Anos depois, o cineasta Adam Curtis entrevistou ex-membros de comunidades em seu documentário da BBC All Watched Over by Machines of Loving Grace. Ele descobriu que as estruturas cibernéticas que esses grupos impunham a si mesmas, ou seja, as regras que deveriam achatar e igualar as relações de poder entre os membros e levar a uma nova sociedade harmoniosa, produziram o resultado oposto e, por fim, separaram muitas comunidades.20

“Estávamos tentando criar uma sociedade baseada no entendimento de ecossistemas, uma sociedade baseada em inter-relações e equilíbrio – um sistema biológico homem-máquina trabalhando em conjunto”, lembrou Randall Gibson, membro da comuna Synergia no Novo México que trabalhava com uma noção cibernética que ele chamou de eco-técnica.21 A comunidade tinha regras estritas contra ação ou organização coletiva.

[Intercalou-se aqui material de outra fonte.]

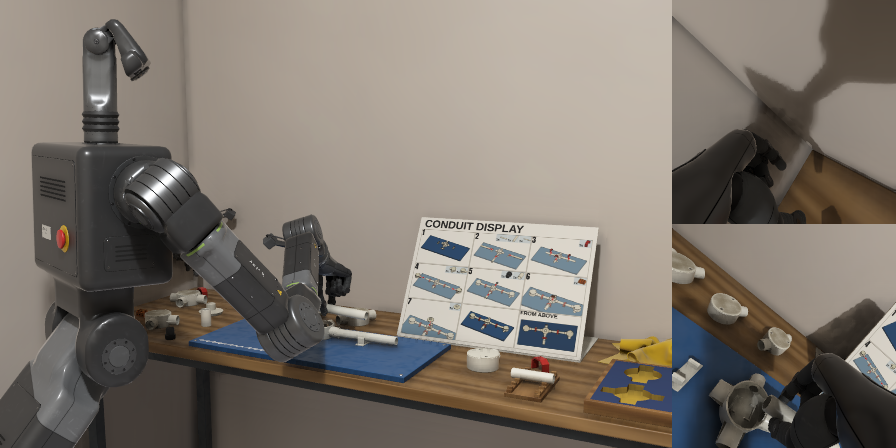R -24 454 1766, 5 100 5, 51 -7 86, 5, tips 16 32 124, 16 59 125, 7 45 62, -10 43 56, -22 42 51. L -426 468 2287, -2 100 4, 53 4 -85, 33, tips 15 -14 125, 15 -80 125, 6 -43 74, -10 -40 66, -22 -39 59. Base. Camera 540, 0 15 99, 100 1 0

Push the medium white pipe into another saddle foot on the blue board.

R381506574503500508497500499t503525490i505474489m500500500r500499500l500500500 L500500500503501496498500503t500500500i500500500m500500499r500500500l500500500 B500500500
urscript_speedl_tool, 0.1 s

Os membros precisavam resolver problemas e conflitos por meio de “sessões de conexão”, nas quais duas pessoas realizavam discussões individuais à vista da comuna, mas não podiam solicitar apoio ou apoio de mais ninguém. “A ideia da eco-técnica era simplesmente que você fazia parte de um sistema em que haveria menos, senão nenhuma hierarquia”, disse Gibson. Por fim, essas sessões de conexão tornaram-se algo mais sombrio: exercícios de vergonha, intimidação e controle, onde membros dominantes se aproveitavam de membros mais fracos e submissos. “Na prática, eram sessões de humilhação de 20 a 30 minutos e geralmente eram recebidas em silêncio pelo resto dos colegas.”22

Outras comunidades passaram por transformações semelhantes, transformando-se de experimentos juvenis otimistas em ambientes repressivos e, frequentemente, cultos explícitos de personalidade. “Na verdade, havia medo porque as pessoas que dominavam mais – havia raiva. Havia constantemente um pano de fundo de medo na casa – como um vírus no ar. Como um spyware. Você sabe que está lá, mas não sabe como se livrar dele ”, disse Molly Hollenback, membro de uma comuna chamada The Family, em Taos, Novo México.23 Formada por estudantes da UC Berkeley em 1967, a Família rapidamente se transformou em uma hierarquia rígida, com homens sendo chamados de “senhor” e “Lorde”, e mulheres obrigadas a usar saias e designadas a trabalhos conservadoramente separados por gênero: cozinhar, cuidar das crianças e lavar roupa. Um membro fundador que se chamava Lord Byron presidia o grupo e se reservava o direito de fazer sexo com qualquer mulher da comuna.24

A maioria das comunas durou apenas alguns anos, e algumas menos que isso. “O que as despedaçou foi exatamente o que eles deveriam ter banido: o poder”, explicou Adam Curtis. “As personalidades mais fortes passaram a dominar os membros mais fracos do grupo, mas como se viam como um sistema auto-organizado, as regras desse sistema impediam qualquer oposição organizada a essa opressão.” No final, o que deveriam ser experimentos em liberdade e novas sociedades utópicas simplesmente replicaram e ampliaram a desigualdade estrutural do mundo exterior que as pessoas haviam trazido consigo.

Mas Stewart Brand não admitiu a derrota, nem tentou entender por que a ideologia cibernético-libertarianista subjacente ao experimento fracassou de forma tão espetacular. Ele simplesmente transferiu as ideias utópicas da comunidade mítica para algo que o fascinava há muito tempo: a indústria de computadores em rápido crescimento.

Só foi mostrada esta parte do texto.